After collecting data from the Foursquare API, I got a list of 7008 venues. However, not all venues have restaurants. I have then collected a list of all restaurants from these 2710 venues and turned it into a dataFrame. We grouped the restaurants based on locality. We obtained a total of 139 localities. The locality with the highest number of restaurants is Jayanagar with 55 restaurants.
7. Clustering of restaurants by Localities.
I have decided to explore localities, segment them, and group them into clusters to find similar localities. To be able to do that, I will be using K-Means Clustering which is unsupervised machine learning.
WSS Plot or Within Sum of Square Error Plot is used to identify the optimal number of clusters. Elbow in the graph represents the optimal value of the clusters. We should select the optimal number of clusters (basically K) from the graph where we see sudden decrease in the elbow curve. Like here K=6 would be good choice for K.
Clustering the Bangalore Localities Using K-Means with K =6
Classifying the localities to represent restaurant density as follows:
- 0–19 Restaurants: “Low”;
- 20–39 Restaurants: “Medium”
- Over 40 Restaurants: “High”
Visualization of restaurant density categories
Over 50 percent of the Localities fall under the “low” density category regarding restaurant density and fewer than 10 Localities fall under the “high” density category.
Visualization of Clusters
In the below map of Bangalore, I have plotted the different localities color coded according to their cluster groups.
Results and conclusion
The restaurant cluster obtained from Machine learning model are
- Cluster 0: West/South West Bangalore with low densities;
- Cluster 1: South Bangalore with low densities;
- Cluster 2: East Bangalore with low to medium densities;
- Cluster 3: North Bangalore with low densities;
- Cluster 4: Central Bangalore — North Zone with medium densities;
- Cluster 5: Central Bangalore — South Zone with medium to high densities.

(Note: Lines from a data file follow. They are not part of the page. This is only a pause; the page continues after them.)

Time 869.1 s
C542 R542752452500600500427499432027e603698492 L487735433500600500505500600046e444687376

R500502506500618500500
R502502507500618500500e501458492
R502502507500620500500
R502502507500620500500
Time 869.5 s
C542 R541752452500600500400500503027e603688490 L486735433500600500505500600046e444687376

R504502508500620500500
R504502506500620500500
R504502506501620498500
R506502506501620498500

The results are intuitive as the restaurant densities in most of the localities are mostly low at the peripheries of the city in cluster 0, cluster 1 and cluster 3, with higher toward the center in cluster 5 and a moderate rate in cluster 2.
Some of the neighborhoods in the vicinity of the Marathahalli/Whitefield area have medium densities which can be explained by development as a result of the presence of numerous corporate offices.

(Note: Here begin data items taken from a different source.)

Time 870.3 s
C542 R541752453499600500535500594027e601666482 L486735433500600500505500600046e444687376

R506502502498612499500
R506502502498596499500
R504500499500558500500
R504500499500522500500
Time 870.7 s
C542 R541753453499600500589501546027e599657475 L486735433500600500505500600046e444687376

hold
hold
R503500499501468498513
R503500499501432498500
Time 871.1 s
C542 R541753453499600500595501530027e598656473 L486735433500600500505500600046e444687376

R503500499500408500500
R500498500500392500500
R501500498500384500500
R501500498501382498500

From the point of view of an investor, there is a great opportunity and high potential to open new restaurants in peripheries of the city as there is little or no competition from existing restaurants. Meanwhile, opening a restaurant in central Bangalore would be a bad idea since there are high density of restaurant and high competition. Investor needs to stand out by Aggressive Promotion or Hiring a Great Chef if he planning to open a restaurant East and North part of Bangalore where there is a medium competition.
This analysis helps us to make decisions only based on location and competition. But we always want to improve right? Further exploration or ways in which we can improve this analysis is asking additional questions like:
- How much do people usually spend when eating at a restaurant?

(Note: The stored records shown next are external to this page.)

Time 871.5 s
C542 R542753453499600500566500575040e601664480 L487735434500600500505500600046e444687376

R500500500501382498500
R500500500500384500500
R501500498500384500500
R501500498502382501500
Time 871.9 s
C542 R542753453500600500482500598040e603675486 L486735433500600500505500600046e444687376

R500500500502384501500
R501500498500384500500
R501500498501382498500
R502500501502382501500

- How much money is customer willing to pay for a good meal?
- Is customer willing to travel some distance to your restaurant?
- And food preferences etc.
Since a public data is not readily available right now. We can improved with the help of more data and different machine learning technique. Additionally, we can utilize this venture to investigate any situation, for example, opening a new gym, ice cream parlor, or opening of a Jeweler shop and so forth.